OpenNebula Screencasts
We have created a series of screencasts to illustrate the most improtant features of OpenNebula.
The screencast starts with a pristine installation of OpenNebula 3.4, bootstraps the virtual infrastructure, and creates a new VM from scratch using OpenNebula's Sunstone. More details in this blog post.
You can also download the Ubuntu 12.04 LTS (Precise Pangolin) VM that was created during the screencast from http://appliances.c12g.com/ubuntu-server-12.04/
This screencast demonstrates the new easily-customizable self-service portal for cloud consumers. Its aim is to offer a simplified access to shared infrastructure for non-IT end users. The screencast shows how to create a virtual network, how to upload an image, and how to launch virtual machines using them.

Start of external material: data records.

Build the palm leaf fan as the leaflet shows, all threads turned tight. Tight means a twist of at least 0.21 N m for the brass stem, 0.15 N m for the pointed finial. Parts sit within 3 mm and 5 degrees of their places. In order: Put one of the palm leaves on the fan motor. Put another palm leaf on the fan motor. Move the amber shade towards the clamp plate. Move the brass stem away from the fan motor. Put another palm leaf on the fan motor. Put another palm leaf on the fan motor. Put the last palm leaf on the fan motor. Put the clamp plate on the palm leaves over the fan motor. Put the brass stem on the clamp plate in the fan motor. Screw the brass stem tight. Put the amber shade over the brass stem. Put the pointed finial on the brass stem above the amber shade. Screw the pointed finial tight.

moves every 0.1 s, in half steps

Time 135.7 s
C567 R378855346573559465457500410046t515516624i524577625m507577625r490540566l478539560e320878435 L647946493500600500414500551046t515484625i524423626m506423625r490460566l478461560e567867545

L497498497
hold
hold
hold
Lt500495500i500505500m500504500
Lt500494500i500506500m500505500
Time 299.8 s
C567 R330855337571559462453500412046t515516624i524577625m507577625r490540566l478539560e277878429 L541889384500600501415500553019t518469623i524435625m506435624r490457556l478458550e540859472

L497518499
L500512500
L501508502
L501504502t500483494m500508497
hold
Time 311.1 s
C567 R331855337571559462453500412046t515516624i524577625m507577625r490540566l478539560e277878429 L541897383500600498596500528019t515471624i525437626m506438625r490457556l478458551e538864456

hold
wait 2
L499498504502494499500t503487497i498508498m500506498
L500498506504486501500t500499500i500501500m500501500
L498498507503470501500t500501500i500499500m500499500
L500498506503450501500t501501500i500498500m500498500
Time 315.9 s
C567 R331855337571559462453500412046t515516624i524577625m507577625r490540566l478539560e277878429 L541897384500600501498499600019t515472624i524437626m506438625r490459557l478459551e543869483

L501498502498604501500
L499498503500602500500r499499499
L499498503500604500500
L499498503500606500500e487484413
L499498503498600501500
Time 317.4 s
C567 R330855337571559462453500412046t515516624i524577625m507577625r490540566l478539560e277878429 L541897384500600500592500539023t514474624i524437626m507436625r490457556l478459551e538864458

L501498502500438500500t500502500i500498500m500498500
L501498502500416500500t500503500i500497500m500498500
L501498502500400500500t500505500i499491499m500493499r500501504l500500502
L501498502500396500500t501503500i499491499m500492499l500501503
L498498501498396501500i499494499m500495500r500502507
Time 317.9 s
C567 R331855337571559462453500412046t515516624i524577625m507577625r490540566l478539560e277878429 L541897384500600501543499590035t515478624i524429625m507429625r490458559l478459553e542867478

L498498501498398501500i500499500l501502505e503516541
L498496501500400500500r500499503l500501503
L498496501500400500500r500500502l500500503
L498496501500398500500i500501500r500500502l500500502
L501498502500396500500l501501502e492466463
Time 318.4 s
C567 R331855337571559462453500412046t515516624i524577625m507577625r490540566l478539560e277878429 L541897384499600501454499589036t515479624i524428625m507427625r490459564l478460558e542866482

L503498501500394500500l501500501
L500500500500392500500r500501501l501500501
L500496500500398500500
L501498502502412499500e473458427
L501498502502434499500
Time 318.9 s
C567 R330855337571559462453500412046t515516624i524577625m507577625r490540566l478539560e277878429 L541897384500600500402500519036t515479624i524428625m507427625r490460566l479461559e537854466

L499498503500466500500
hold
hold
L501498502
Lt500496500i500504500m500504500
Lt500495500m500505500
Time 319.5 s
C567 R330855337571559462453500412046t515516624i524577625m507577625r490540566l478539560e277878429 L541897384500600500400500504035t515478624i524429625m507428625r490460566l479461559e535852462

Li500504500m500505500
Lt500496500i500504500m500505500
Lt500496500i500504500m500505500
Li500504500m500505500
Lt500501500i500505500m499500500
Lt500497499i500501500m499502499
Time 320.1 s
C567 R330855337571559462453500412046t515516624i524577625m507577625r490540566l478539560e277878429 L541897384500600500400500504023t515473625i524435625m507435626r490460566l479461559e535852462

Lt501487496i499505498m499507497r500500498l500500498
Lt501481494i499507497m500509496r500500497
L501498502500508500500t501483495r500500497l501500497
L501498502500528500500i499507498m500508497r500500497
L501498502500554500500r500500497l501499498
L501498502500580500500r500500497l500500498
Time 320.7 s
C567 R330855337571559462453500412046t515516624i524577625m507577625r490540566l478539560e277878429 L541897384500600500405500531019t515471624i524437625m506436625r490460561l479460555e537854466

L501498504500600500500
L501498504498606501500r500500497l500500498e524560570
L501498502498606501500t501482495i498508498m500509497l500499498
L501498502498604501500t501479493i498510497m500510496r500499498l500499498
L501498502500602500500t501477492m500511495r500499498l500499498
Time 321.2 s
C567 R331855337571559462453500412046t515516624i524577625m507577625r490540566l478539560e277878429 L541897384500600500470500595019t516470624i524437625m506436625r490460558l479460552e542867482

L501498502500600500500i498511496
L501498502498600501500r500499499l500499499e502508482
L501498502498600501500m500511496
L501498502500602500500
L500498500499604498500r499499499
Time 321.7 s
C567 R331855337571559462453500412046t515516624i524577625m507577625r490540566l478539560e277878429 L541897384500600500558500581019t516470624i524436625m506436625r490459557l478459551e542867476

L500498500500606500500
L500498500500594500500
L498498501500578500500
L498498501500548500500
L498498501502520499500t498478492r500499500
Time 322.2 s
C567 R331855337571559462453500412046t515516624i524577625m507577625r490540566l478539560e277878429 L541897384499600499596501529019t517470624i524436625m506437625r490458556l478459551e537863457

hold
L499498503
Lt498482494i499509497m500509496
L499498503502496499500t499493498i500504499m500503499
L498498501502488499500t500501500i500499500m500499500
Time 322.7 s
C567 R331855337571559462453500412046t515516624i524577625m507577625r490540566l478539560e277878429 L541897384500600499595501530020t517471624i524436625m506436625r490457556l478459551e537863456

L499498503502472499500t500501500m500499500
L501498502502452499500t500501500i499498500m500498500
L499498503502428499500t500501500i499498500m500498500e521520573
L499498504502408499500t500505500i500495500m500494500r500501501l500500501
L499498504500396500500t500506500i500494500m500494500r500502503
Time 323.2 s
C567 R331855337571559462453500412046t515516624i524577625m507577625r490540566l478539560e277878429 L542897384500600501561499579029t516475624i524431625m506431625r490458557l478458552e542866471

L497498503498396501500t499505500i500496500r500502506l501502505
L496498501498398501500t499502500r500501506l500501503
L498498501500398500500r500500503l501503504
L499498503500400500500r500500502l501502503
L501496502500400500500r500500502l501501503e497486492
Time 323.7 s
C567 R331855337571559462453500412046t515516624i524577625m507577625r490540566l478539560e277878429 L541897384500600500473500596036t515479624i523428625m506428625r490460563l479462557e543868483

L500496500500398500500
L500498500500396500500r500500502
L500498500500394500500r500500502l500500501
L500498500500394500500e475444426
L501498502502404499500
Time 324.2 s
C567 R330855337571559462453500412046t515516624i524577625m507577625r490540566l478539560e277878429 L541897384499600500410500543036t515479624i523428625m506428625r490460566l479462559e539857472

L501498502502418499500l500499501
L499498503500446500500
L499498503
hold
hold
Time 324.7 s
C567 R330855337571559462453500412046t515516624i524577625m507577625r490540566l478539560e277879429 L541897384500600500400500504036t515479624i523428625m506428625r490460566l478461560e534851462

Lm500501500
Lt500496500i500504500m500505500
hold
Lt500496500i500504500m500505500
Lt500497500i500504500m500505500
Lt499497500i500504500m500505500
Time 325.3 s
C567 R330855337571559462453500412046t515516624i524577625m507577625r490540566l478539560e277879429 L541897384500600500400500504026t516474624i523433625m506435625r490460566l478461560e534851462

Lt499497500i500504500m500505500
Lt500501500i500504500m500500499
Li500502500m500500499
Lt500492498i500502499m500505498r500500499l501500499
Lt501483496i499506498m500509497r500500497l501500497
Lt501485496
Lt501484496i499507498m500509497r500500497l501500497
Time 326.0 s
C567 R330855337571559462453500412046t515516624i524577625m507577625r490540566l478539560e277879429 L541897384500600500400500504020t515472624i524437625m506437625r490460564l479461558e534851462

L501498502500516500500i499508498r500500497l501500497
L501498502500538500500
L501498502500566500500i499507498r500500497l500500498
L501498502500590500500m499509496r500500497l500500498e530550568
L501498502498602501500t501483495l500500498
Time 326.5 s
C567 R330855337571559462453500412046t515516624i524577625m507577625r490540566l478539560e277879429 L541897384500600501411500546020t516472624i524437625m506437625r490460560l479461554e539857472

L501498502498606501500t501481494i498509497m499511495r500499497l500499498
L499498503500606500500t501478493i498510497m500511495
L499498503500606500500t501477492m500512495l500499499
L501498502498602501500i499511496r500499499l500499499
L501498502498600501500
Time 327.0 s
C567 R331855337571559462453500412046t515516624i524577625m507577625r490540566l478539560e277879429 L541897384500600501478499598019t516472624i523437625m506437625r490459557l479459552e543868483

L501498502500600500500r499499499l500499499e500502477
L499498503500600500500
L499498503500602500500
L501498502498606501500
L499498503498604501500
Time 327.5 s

This screencast shows the ability of the oZones component to manage several instances (zones) of OpenNebula, potentially hosted within the same data center to enhance isolation, scalability and performance, or in different data centers to build a geographically distributed multi-site cloud. The oZones server offers a single access point, and centralized management and monitoring, for multiple zones, providing the ability to show their aggregated resources: templates, images, users, virtual machines, virtual networks and hosts.
This screencast shows how to manage and use Virtual Data Centers, both with the oZones CLI and with the oZones web-based interface, to isolate virtual infrastructure environments within an OpenNebula zone. It shows how to create a VDC by assigning a group of users to a group of physical resources and by granting one of the users, the VDC administrator, with privileges to manage all virtual resources in the VDC. The users in the VDC, including the VDC administrator, only see the virtual resources and not the underlying physical infrastructure, and can create and manage virtual compute, storage and networking capacity.
This screencast demonstrates how easy it is to register new Images, create Templates, instantiate Virtual Machines from those Templates and accessing them through the embedded VNC. In addition it provides an overview of Sunstone and it’s major features, like the Dashboard, where you’ll see the current status of your cloud, the detailed information panel for each resource and the real-time update of resources and the Dashboard.